The Ministry of Defence failed to maintain accounting records supporting more than £6 billion of assets in its 2024-25 accounts, an error the Public Accounts Committee has described as completely unacceptable, the UK Defence Journal understands.

In its report on the department’s accounts, the committee said it was “completely unacceptable that the Department failed to maintain accounting records to support more than £6 billion of assets” included in its 2024-25 figures. The Comptroller and Auditor General, the head of the National Audit Office, had concluded the accounts “did not provide a true and fair representation of its financial position”. The cause was the misclassification of historic spending by the Atomic Weapons Establishment, some of it dating back to 2007, as expenditure that had resulted in the development of infrastructure.

The problem arose, the committee said, because the department did not accurately reflect the costs of the establishment’s asset management programmes on its own balance sheet. “About 85% of the overstatement was due to early-stage feasibility work being capitalised,” the report said, and the department is likely to write off some of those costs.

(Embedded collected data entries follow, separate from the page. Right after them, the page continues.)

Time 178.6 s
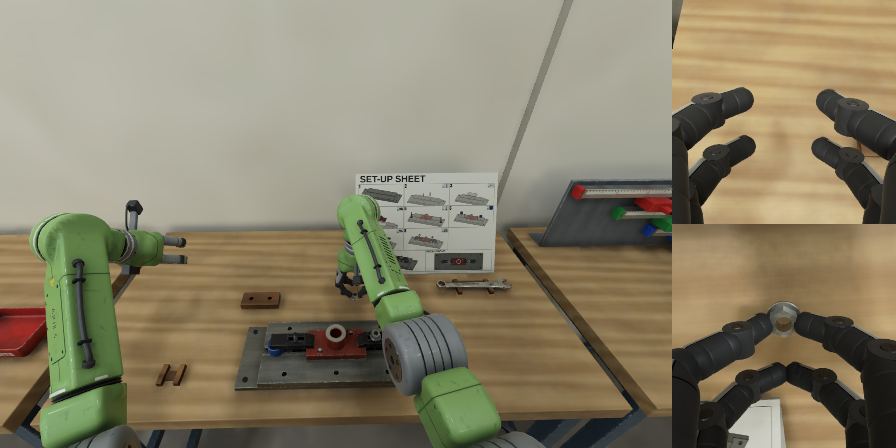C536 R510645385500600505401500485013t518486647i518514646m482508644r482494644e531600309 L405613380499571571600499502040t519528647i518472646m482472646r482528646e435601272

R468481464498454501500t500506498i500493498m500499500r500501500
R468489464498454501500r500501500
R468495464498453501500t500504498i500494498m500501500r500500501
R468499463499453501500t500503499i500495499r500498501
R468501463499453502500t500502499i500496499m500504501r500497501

The department had identified weaknesses in its controls that it needed to put right.

The committee was unconvinced by the department’s focus on the sheer complexity and scale of its spending. That emphasis, it said, “only highlights the importance of it having effective controls and processes in place across all its activities, which it tests regularly to ensure they continue to fulfil their purpose”.

Sir Geoffrey Clifton-Brown, the committee’s chair, set the accounting failure alongside the wider concern about nuclear spending. He spoke of “a completely unacceptable £6bn accounting muddle around the Atomic Weapons Establishment”, welcoming the prospect of stronger scrutiny so that the public could have greater confidence their money was being spent wisely.

The committee’s recommendation set the department three tasks. It should explain what additional checks it had put in place so that its Accounting Officer was assured that all balances in the 2025-26 financial statements presented to the National Audit Office “were supported by appropriate accounting records and complied with accounting policies”, and how it would ensure those assurance processes “continue to work as intended in future years”. It should also confirm to the committee in writing “how much of the costs it has written off, as soon as it has agreed the amount”.

The committee’s findings point less to money lost than to a breakdown in the controls needed to record it correctly, the kind of failure that, in an organisation of the department’s size, it argued should not occur.